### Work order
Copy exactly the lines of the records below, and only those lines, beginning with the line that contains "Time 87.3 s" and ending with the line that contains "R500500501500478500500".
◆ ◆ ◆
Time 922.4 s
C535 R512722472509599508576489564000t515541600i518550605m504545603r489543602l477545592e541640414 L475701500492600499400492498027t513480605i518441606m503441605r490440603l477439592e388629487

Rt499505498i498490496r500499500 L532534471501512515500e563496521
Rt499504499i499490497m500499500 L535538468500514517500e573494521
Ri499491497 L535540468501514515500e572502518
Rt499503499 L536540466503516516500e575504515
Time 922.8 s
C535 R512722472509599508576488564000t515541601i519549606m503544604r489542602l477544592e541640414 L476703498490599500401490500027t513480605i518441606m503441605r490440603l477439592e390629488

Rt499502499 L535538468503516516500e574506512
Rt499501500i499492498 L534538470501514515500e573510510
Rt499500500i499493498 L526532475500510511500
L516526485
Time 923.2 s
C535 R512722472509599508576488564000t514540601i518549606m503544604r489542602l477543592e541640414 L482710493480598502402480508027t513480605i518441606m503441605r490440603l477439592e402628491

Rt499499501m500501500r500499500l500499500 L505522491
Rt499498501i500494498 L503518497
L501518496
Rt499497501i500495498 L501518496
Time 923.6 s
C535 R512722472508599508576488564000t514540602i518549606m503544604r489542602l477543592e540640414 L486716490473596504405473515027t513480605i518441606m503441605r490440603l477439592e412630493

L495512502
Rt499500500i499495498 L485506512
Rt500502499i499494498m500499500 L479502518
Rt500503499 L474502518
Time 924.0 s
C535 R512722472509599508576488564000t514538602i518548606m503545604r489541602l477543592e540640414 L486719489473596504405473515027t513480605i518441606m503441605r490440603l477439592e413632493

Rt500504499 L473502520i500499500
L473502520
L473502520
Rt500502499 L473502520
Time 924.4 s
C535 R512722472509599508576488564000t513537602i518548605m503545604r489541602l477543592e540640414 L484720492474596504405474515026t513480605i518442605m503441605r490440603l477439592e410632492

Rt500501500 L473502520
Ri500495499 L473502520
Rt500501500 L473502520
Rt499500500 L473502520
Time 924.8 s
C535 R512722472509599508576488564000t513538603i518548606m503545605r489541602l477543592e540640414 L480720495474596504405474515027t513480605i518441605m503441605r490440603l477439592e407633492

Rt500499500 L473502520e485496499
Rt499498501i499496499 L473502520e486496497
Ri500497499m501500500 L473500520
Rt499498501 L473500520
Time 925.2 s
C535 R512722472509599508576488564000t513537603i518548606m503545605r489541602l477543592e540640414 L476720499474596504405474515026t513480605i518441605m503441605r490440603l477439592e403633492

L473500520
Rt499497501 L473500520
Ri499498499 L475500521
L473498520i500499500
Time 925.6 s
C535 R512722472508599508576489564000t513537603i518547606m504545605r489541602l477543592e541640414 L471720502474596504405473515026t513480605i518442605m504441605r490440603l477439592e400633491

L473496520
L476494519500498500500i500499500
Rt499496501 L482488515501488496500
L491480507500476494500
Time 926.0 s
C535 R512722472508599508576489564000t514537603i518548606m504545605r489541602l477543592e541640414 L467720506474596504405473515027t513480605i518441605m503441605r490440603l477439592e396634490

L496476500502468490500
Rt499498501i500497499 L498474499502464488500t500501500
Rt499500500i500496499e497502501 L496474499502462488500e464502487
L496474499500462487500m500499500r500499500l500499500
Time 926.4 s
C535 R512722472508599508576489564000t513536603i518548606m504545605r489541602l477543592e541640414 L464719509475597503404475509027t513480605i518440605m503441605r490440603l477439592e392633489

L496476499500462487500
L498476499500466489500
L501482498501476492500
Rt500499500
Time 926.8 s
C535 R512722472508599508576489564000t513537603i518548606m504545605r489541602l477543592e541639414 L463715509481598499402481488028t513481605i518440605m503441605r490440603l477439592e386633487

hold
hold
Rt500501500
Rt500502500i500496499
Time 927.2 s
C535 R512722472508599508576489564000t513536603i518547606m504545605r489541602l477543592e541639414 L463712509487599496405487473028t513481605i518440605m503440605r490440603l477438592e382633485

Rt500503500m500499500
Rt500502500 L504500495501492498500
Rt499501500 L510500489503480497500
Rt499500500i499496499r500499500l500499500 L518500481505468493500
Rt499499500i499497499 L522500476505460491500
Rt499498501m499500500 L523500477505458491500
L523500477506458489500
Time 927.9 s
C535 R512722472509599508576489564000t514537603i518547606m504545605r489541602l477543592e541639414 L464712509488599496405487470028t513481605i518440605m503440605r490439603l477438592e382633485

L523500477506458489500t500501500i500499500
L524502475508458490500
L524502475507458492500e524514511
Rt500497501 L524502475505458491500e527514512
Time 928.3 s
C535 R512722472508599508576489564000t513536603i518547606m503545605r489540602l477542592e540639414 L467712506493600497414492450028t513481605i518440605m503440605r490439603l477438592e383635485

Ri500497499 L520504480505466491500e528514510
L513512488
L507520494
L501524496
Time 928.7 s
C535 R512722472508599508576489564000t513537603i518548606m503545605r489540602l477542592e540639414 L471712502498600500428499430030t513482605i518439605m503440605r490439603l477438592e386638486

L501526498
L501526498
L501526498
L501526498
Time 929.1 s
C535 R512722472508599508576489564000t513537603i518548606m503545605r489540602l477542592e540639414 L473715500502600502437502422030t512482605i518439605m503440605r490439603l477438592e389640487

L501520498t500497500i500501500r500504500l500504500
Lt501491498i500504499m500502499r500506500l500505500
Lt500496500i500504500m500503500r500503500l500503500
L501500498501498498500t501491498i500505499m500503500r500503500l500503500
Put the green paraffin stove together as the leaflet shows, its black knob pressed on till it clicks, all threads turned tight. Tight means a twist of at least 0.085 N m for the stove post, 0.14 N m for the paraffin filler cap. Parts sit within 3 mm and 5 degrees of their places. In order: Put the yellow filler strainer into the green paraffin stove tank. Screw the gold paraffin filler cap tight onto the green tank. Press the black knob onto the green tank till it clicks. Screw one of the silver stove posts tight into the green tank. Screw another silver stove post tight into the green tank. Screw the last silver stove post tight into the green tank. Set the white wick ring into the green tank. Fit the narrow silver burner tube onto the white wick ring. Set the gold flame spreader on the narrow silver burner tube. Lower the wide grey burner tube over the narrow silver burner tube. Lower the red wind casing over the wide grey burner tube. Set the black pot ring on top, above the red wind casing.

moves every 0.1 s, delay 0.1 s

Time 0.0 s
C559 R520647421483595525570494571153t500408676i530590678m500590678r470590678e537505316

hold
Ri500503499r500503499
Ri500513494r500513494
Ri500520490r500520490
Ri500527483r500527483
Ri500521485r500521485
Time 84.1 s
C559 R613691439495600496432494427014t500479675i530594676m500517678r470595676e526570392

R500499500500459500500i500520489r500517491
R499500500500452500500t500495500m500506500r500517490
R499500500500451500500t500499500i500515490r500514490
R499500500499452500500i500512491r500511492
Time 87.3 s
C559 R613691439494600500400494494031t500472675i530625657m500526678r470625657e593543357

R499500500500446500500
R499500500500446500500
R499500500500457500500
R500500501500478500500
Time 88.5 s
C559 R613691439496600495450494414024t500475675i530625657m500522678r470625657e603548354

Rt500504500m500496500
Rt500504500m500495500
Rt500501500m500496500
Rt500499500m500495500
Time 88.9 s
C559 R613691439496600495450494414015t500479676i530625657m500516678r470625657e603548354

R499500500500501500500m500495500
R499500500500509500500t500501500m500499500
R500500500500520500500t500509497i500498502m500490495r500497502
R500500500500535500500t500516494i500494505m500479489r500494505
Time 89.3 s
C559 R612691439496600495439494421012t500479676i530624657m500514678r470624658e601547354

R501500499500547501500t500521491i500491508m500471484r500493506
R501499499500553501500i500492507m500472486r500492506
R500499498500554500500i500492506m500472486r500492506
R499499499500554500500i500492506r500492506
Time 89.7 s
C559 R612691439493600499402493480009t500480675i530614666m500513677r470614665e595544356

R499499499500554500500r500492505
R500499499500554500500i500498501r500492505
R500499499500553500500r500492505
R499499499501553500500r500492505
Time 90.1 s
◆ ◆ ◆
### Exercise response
Time 87.3 s
C559 R613691439494600500400494494031t500472675i530625657m500526678r470625657e593543357

R499500500500446500500
R499500500500446500500
R499500500500457500500
R500500501500478500500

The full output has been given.